CourtPennsylvania Superior Court

Jack E. Reagle, Northwestern Legal Services, Coudersport, for appellants.

Before BECK, JOHNSON and HESTER, JJ.

BECK, Judge:

This is an appeal from the trial court's denial of appellants' Petition to File a Notice of Appeal Nunc Pro Tunc.

Appellants are natural parents whose parental rights were terminated by a final order of the Court of Common Pleas of Potter County entered on January 22, 1987. Appellants failed to appeal this order within the thirty day appeal period. Shortly after the expiration of the appeal period, counsel for appellants filed a Motion to File Appeal Nunc Pro Tunc in this Court. We issued a Per Curiam Order denying the Motion on March 20, 1987. Our Order stated that the Motion was denied without prejudice to appellants' right to seek relief in the trial court and cited In Re Adoption of J.A.S., 330 Pa.Super. 151, 479 A.2d 8 (1984). 1

Counsel for appellants then filed a Petition to File a Notice of Appeal Nunc Pro Tunc in the trial court. The Petition stated that the reason why a timely appeal had not been filed was that appellants' counsel's mother had suffered a massive myocardial infarction approximately three weeks after the entry of the January 22, 1987 Order. Counsel alleged that he was required to be out of his office and at his mother's side for two weeks thereafter, during which time the appeal period expired.

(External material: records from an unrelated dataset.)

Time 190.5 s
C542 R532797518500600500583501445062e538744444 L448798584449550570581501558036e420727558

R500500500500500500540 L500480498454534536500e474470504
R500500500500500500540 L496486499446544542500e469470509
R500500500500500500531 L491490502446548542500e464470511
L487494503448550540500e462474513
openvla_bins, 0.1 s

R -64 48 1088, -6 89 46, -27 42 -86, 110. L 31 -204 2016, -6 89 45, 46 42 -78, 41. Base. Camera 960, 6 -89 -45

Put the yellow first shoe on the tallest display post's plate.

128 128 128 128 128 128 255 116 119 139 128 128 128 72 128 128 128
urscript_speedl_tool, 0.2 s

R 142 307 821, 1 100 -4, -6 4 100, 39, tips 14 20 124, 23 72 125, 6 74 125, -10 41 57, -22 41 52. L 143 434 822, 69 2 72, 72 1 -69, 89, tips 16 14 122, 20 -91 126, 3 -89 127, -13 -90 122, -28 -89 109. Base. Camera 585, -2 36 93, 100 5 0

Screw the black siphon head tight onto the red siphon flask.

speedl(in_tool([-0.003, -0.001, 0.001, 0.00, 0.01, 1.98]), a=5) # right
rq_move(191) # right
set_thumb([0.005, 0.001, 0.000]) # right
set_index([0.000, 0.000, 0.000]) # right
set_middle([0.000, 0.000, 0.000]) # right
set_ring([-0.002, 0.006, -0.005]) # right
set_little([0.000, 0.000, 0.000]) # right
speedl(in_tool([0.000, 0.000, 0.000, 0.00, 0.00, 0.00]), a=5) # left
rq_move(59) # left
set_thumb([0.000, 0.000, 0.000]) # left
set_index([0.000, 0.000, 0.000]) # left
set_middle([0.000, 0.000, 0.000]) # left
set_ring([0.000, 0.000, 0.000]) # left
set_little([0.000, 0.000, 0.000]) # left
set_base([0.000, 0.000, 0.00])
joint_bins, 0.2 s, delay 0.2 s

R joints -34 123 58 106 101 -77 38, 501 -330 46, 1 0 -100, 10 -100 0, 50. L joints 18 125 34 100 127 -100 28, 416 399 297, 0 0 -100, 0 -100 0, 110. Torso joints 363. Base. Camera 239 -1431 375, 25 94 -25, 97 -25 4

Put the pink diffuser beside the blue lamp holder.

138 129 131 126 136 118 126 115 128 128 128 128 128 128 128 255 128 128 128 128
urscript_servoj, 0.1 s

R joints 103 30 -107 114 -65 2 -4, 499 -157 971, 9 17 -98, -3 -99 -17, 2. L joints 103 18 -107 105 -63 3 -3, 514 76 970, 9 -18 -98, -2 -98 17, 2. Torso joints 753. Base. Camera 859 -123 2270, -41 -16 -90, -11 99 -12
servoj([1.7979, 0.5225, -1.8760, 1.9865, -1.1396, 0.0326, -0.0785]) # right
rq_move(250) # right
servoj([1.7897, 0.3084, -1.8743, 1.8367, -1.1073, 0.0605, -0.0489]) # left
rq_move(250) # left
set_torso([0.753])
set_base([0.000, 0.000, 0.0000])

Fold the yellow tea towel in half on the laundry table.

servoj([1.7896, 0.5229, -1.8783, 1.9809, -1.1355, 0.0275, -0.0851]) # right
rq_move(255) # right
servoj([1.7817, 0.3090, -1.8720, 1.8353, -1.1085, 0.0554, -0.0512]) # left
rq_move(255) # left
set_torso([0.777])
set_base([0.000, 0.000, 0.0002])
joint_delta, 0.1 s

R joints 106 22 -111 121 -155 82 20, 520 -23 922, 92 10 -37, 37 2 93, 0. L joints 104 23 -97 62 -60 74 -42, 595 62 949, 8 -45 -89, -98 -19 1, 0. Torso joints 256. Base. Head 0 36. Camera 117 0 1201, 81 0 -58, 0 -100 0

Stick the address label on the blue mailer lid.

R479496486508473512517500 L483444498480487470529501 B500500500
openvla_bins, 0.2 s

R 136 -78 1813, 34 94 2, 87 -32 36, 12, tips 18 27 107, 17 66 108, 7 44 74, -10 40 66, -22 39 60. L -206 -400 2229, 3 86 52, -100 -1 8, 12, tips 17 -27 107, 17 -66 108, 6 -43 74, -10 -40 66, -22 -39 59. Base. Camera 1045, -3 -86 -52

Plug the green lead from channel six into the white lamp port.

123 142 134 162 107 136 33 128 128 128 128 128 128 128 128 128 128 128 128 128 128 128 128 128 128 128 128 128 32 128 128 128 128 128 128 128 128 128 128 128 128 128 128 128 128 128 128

The trial court conducted a hearing on the Petition on April 14, 1987. At the hearing, counsel alleged that he did not learn of appellants' desire to appeal from the Order until he called his office on February 26, 1987, at which time he was informed that on February 19th, appellants had called counsel's office and told his secretary that they wished to appeal. By this time, the appeal period had already expired. Appellee, Potter County Children and Youth Services, concedes that these are the reasons for appellants' failure to file a timely appeal.

On May 6, 1987 the trial court entered a Memorandum Opinion and Order denying appellants' Petition. Appellants now appeal from the May 6, 1987 Order.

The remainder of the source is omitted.